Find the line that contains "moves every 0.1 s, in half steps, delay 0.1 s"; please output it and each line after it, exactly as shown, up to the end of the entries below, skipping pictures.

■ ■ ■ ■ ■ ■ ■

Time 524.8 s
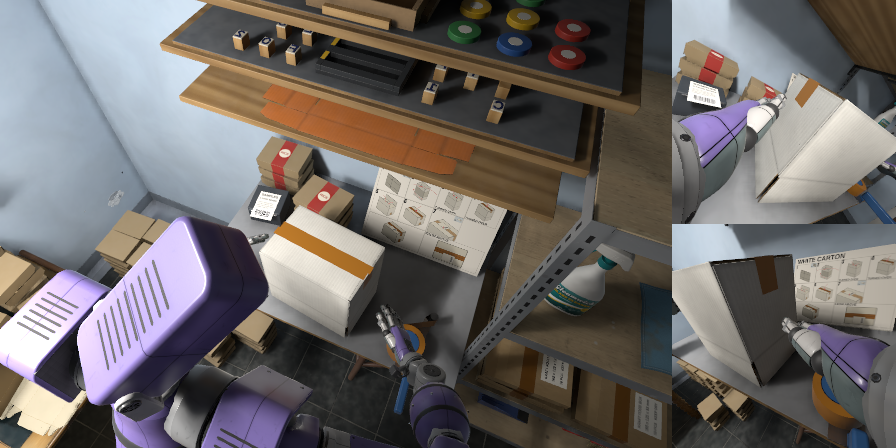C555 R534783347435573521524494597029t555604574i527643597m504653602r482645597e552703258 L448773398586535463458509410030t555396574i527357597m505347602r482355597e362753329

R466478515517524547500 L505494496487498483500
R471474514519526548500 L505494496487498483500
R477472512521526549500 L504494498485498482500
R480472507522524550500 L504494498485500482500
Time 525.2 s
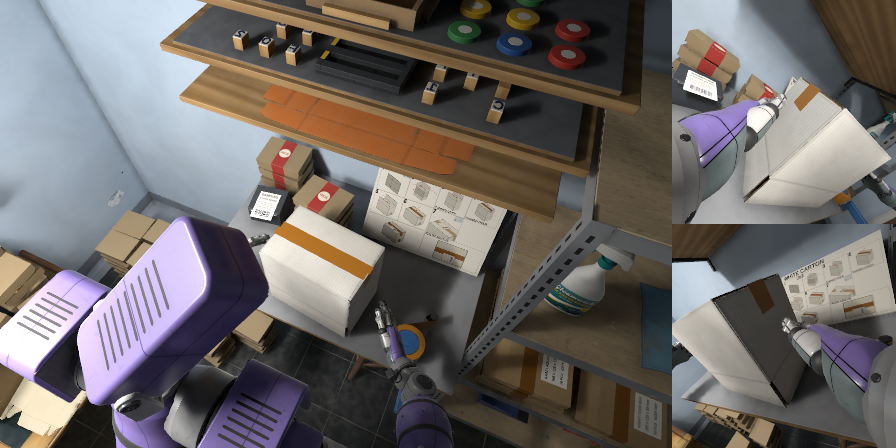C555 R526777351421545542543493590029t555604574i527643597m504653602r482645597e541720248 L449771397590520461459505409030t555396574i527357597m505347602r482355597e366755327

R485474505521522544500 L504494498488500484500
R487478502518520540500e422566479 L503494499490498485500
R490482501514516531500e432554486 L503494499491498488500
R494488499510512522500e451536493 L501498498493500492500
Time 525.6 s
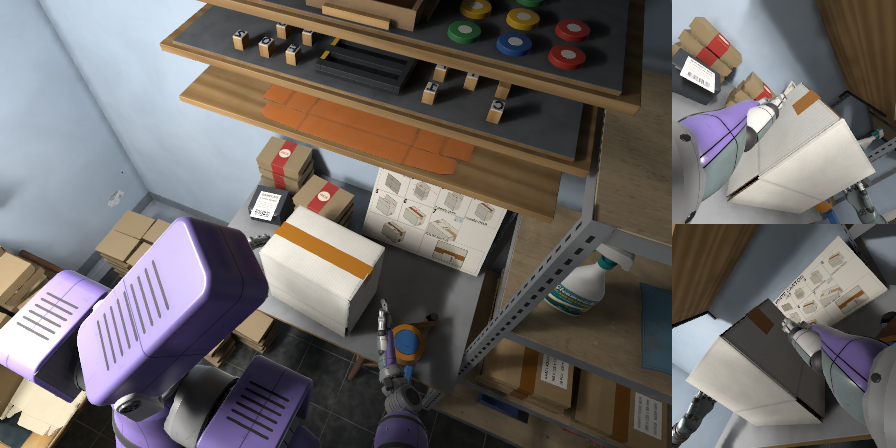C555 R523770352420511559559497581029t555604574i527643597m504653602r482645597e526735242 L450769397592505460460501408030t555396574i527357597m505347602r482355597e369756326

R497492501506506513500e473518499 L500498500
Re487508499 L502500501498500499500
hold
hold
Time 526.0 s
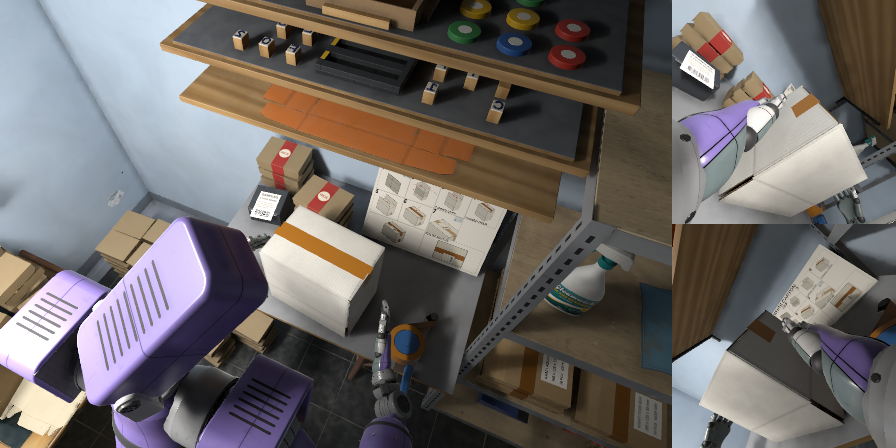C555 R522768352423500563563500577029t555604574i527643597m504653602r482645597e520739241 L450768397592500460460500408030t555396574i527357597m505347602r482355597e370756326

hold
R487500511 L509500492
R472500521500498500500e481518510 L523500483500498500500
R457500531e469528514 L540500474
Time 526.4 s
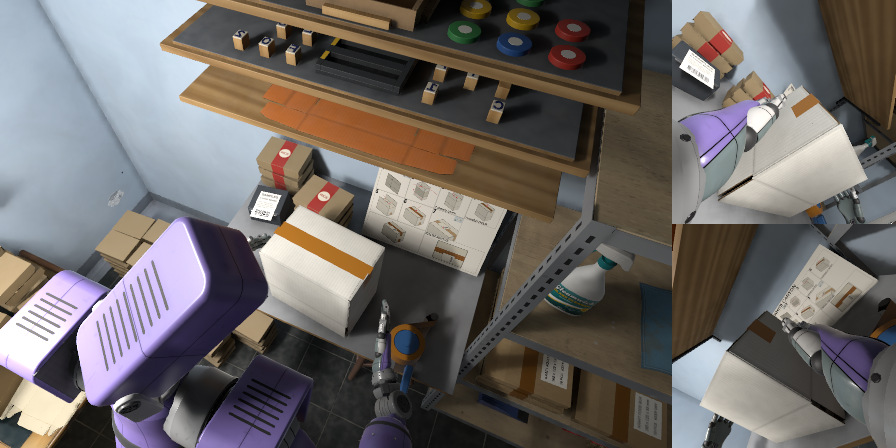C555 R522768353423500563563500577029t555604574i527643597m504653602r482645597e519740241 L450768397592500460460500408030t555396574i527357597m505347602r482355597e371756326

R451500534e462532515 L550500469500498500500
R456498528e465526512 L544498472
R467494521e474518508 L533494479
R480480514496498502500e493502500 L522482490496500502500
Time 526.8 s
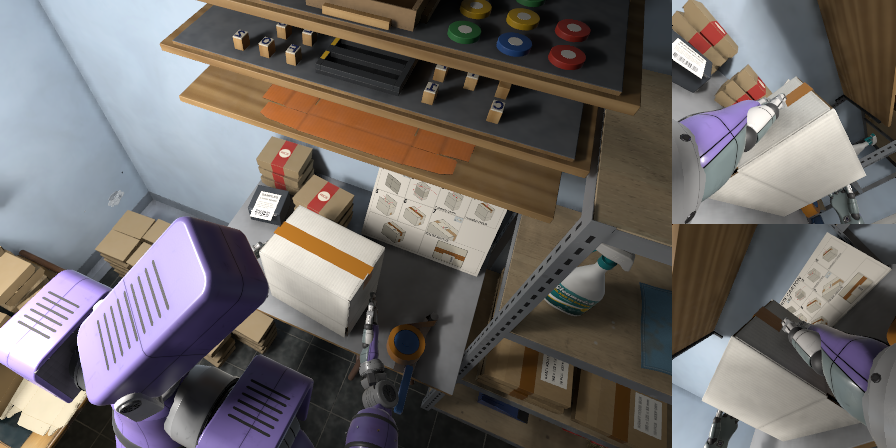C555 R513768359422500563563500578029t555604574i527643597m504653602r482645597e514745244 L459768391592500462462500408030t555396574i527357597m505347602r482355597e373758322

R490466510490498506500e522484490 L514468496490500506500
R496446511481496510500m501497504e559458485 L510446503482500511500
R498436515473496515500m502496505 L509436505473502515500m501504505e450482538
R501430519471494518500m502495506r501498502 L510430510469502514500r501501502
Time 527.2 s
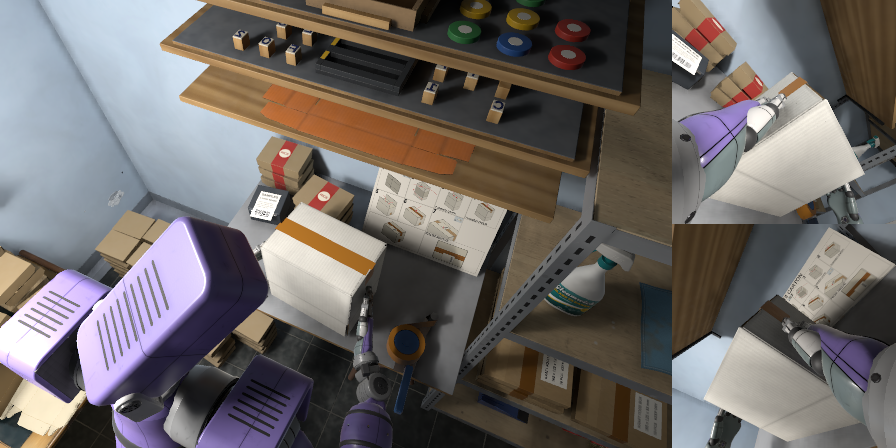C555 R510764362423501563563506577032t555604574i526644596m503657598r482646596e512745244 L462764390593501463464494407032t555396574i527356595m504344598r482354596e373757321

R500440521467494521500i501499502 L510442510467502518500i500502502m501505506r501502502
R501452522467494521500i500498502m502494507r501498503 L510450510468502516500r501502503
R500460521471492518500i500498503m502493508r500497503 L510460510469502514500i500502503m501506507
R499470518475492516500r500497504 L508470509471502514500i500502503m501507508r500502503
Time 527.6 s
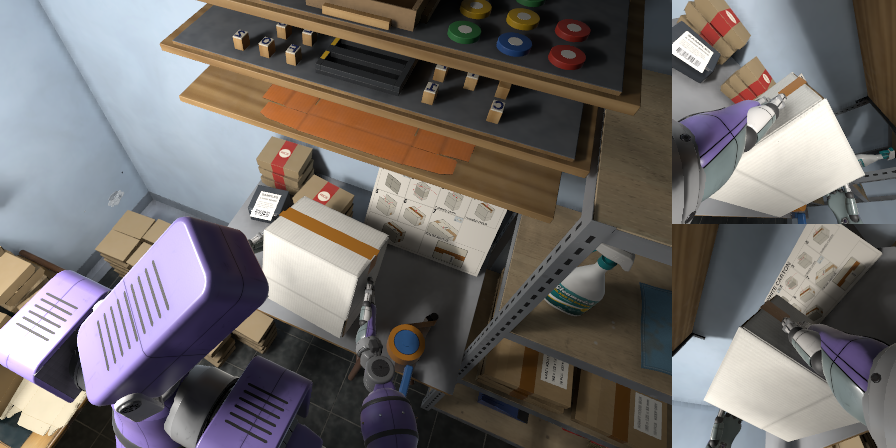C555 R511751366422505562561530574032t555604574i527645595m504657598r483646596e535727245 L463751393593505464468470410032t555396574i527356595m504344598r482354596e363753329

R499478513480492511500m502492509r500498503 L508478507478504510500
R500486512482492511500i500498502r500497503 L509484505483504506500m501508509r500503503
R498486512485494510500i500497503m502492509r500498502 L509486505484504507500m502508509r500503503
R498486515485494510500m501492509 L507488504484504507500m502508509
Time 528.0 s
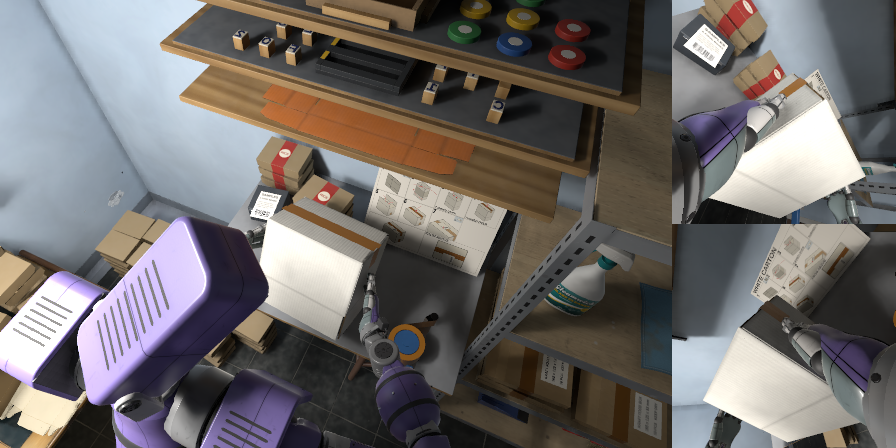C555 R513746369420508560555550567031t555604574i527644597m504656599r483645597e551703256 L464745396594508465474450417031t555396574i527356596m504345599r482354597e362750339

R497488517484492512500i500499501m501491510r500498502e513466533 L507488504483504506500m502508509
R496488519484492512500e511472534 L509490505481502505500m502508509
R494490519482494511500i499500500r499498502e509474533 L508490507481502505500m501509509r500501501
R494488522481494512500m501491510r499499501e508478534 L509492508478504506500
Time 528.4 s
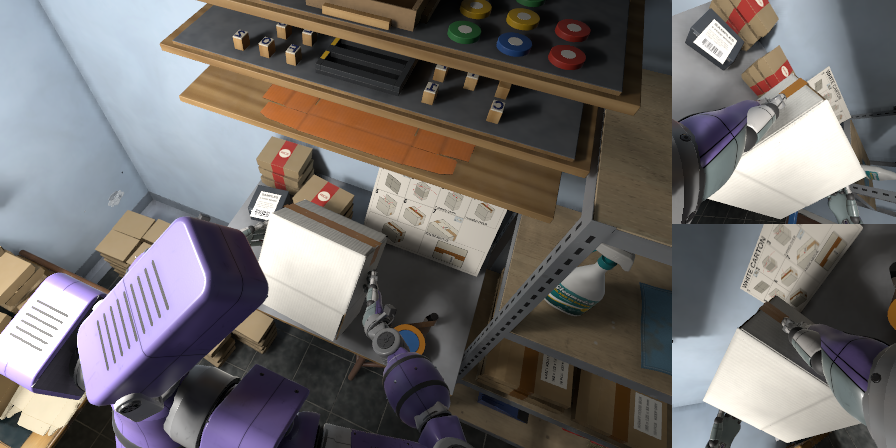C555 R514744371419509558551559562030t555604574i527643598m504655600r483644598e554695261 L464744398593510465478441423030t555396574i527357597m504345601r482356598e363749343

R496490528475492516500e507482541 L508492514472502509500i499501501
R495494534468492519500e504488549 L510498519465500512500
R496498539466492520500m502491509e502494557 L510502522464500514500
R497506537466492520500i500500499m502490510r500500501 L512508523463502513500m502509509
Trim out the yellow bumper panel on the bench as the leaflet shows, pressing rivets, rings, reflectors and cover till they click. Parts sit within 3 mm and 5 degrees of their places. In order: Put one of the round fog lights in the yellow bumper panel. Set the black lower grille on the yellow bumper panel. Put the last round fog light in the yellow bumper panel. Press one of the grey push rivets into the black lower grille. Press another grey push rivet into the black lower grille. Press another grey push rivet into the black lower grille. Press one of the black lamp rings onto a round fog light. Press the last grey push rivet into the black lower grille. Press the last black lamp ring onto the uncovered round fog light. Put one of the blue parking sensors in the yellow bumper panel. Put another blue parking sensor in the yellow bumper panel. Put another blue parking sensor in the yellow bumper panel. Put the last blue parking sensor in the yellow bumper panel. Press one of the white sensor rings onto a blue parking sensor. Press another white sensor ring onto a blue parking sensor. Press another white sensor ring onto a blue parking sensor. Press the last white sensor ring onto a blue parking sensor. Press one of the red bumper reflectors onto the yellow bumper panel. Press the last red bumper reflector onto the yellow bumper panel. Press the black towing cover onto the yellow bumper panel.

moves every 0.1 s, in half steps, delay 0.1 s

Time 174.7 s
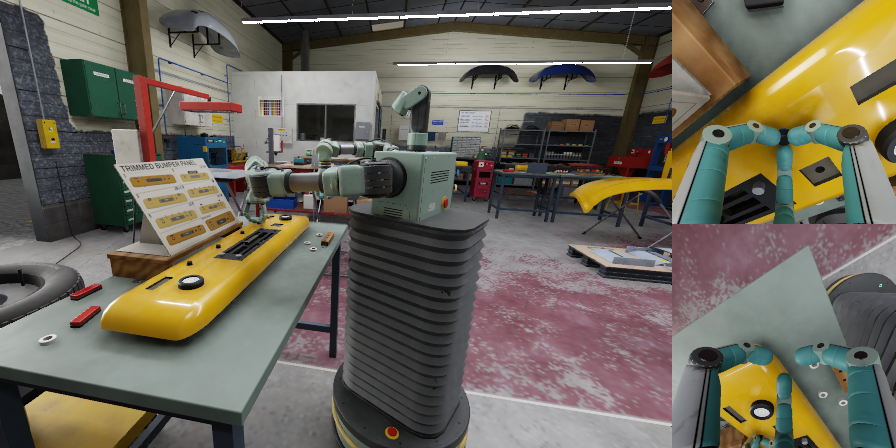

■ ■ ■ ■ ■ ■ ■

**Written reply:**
moves every 0.1 s, in half steps, delay 0.1 s

Time 174.7 s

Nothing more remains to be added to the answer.